刚好有五名“丰义隆”护卫守在那个街角,看见这头突然出现眼前的怪物,一时呆立不动。

镰首连想也不用想,木杖就横挥向最近一人的头侧。重击带动那人整个身体离地横飞,鲜血与脑浆泼散,眼珠脱眶而出,飞到墙壁上黏附着。

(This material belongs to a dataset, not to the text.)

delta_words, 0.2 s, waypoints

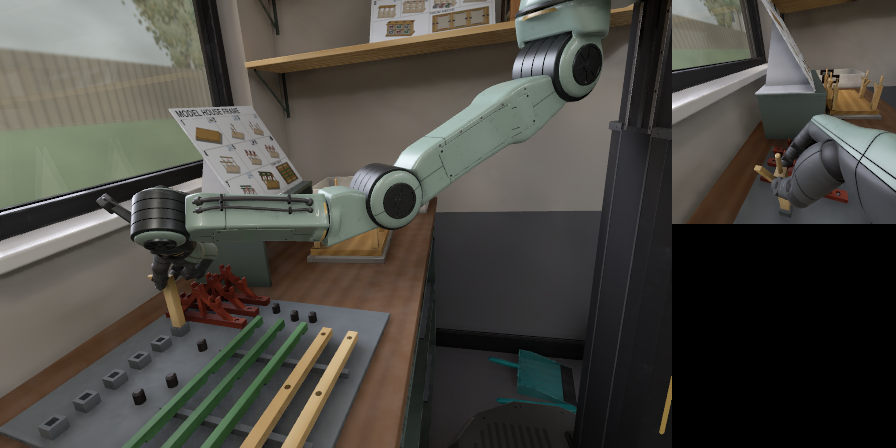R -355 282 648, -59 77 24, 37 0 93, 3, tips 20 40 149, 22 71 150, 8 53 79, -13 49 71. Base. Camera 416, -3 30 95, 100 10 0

目睹这么恐怖的攻击,其他四人惶然后退,当中一个更错步扭伤了足踝,重重摔在地上。

镰首也不理会这四人,虚抡了木杖一圈就径直奔过。

茅公雷这时也追出了那个门口,却看见镰首的背影已在三、四十步外。

——他的腿伤了,再跑下去我一定追得及……

镰首此时却突然停下步来。他转身遥遥与茅公雷对视。茅公雷也没有再向前走。

镰首把木杖拄在地上,另一只手因为肩头中了飞刀而软垂。血珠从指尖滴下来。

“五爷!”一声呼喊夹带着马蹄声,从侧面的一条支道传来。“终于找到你了!”

是“八十七人众”里最擅骑术的班坦加。他还牵了另一匹马来,策骑到达镰首的身旁停下。

“为了躲避那些家伙,我拐了好多弯,几乎迷路了……”班坦加说着,却发觉镰首没有看他。他又看看另一面街上的茅公雷,也是一样地凝立着,没有半点追击的意思。

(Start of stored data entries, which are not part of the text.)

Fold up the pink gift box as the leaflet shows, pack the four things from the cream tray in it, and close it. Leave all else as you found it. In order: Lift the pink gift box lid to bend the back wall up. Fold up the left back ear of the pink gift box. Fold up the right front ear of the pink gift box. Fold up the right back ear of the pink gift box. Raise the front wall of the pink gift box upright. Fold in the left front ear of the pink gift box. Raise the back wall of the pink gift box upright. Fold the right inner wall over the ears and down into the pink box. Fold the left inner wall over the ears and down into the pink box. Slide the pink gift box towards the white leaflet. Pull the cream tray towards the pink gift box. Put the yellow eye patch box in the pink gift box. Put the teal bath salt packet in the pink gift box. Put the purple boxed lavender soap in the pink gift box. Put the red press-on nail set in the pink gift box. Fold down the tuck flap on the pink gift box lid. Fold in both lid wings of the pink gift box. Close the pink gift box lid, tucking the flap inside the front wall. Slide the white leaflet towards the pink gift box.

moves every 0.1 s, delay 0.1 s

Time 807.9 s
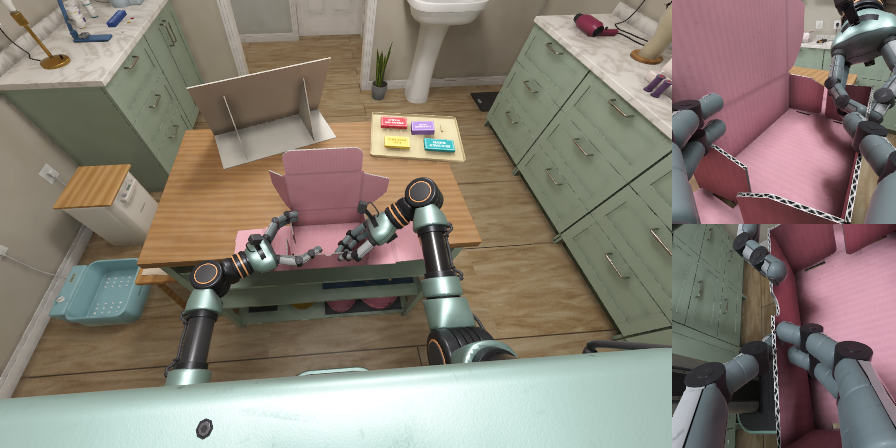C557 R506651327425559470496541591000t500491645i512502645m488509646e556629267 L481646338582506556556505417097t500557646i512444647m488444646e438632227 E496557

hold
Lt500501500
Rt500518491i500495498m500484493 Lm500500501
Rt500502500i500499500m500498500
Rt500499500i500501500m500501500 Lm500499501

“五爷,快上马,那些家伙快要追上来……五爷……我可不想给乱刀砍死啊……”

镰首听见班坦加这话,才仿佛从梦中醒来,视线离开了茅公雷。他瞧着班坦加一会儿方露出苦笑。

“嗯……我也不想死。”说着,便跃上班坦加为他预备的马儿。

“镰首!”茅公雷远远发出洪钟般的呼叫。镰首正要策马,又回头看他。

茅公雷身后的街道开始出现人群。

“回去吧!”他又再呼叫。“回去你的‘大树堂’!我跟大哥很快就要过来!那就是我们最后一次交手!我就让你跟你的兄弟死在一块儿!”

镰首听完沉默了一会儿,然后也张开喉咙。

“谢谢!”说完,双腿就踢了踢马腹。

茅公雷把黑棒搁在肩上。他的脸因为激动而涨红,悲哀的眼睛目送着两骑绝尘而去。